Slimy? Seriously, just look at that picture. Then remember that this thing is FRIED. That’s enough said.
Satisfying? Homer Simpson would be jealous that they don’t serve doughnuts like this in Springfield.
4 Broadwick St, London, Greater London, W1F 8HJ (and other locations around town)
How many English breakfasts can you have before getting tired of them? A proper brit would say “It’s impossible to get tired, you twat”. But I’m no true brit. I was tired of them. I didn’t think I wanted any more of the extremely caloric and intense experience that is the full English.
And then I went to The Barge House in the ridiculously nicknamed “Haggerston Riviera”. They serve a most curious thing: a full English, INSIDE a bun. Like a ticking bomb of artery clotting goodness, this ball shaped work of art seems easy and simple to eat. But one bite and you realise it could take a while. Coming packed with everything from cumberland sausage to mushrooms to spinach, and topped with a beautiful crown of an egg, this delicatessen will stop your heart. But it will start up back again, because it tastes so good.

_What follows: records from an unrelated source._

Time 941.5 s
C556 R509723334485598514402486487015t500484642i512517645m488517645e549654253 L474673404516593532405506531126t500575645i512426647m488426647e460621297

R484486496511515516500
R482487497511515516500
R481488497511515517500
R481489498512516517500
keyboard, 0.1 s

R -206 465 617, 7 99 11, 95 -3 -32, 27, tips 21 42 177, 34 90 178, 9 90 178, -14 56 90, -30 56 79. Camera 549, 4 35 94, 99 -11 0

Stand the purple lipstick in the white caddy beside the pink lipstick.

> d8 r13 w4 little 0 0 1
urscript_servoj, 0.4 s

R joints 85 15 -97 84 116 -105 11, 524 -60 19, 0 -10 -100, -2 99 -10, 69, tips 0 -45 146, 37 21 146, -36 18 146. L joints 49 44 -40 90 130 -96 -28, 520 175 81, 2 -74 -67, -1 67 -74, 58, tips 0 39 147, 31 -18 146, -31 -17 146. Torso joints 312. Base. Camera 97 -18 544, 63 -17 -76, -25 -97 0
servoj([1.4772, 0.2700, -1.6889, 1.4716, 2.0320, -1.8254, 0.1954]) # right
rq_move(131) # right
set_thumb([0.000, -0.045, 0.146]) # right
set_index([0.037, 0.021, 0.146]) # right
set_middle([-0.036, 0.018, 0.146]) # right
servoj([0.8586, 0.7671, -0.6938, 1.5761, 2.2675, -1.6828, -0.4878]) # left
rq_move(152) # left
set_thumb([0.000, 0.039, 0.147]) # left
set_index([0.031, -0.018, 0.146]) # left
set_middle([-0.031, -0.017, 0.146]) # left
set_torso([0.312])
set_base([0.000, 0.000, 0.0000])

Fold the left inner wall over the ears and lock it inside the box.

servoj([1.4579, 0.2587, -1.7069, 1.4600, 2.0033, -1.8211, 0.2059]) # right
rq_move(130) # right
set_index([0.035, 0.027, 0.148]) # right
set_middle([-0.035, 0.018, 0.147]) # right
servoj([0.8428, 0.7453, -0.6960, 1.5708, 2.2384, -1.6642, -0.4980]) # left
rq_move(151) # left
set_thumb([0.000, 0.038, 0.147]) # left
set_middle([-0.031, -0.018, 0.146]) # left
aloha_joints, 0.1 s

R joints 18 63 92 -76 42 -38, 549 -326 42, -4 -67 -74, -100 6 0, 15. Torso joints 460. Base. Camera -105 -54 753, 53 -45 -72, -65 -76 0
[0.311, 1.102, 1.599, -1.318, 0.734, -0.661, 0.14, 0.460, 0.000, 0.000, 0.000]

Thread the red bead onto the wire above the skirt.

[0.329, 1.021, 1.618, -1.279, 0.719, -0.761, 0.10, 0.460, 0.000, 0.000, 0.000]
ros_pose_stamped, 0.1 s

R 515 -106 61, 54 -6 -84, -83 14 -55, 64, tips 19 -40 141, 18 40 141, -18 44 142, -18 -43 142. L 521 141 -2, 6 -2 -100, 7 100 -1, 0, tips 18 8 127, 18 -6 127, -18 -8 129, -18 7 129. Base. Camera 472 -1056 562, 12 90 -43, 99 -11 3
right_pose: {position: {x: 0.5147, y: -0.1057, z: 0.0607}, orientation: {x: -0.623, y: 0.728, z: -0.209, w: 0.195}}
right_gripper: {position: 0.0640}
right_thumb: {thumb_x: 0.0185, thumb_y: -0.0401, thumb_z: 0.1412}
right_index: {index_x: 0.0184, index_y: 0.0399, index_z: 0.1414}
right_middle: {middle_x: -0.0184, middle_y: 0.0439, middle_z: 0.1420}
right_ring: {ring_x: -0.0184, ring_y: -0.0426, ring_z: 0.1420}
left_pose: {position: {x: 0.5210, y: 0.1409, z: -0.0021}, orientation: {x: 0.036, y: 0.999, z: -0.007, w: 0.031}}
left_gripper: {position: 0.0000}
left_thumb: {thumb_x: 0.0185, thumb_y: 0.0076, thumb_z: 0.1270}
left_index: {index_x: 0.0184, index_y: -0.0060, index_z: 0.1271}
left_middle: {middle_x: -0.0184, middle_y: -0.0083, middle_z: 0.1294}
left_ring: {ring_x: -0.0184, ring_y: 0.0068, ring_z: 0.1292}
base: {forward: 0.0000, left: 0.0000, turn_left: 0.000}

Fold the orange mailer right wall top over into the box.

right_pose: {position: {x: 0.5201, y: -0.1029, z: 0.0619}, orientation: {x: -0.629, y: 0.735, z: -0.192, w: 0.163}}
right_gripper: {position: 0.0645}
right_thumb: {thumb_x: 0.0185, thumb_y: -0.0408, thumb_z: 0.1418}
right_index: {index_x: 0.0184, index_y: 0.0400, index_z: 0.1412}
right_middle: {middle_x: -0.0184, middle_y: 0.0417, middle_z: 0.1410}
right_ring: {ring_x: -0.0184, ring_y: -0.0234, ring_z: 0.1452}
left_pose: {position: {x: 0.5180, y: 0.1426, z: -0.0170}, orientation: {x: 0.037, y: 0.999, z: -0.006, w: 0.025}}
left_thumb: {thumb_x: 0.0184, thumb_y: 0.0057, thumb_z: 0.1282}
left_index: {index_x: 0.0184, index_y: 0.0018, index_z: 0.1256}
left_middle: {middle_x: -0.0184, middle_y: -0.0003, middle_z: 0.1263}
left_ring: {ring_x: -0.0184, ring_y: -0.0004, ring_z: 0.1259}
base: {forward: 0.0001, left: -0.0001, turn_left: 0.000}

Tick tock. Tick tock. BOOM!
So yeah, cry all you want, and go ahead and complain that it isn’t truly a full English breakfast (no beans, no style and blah blah). Truth is, I’ll take this any day of the week. I’ll try that, so expect me to be dead in seven days.
Slimy? One stab at this blob, and it will start oozing all sorts of delicious liquids, and you’ll try to keep them from messing up the table as they spread through the unorthodox wooden boards/plates
Satisfying? I’m thinking more things should come inside a bun. Perhaps pasta in a bun would be nice.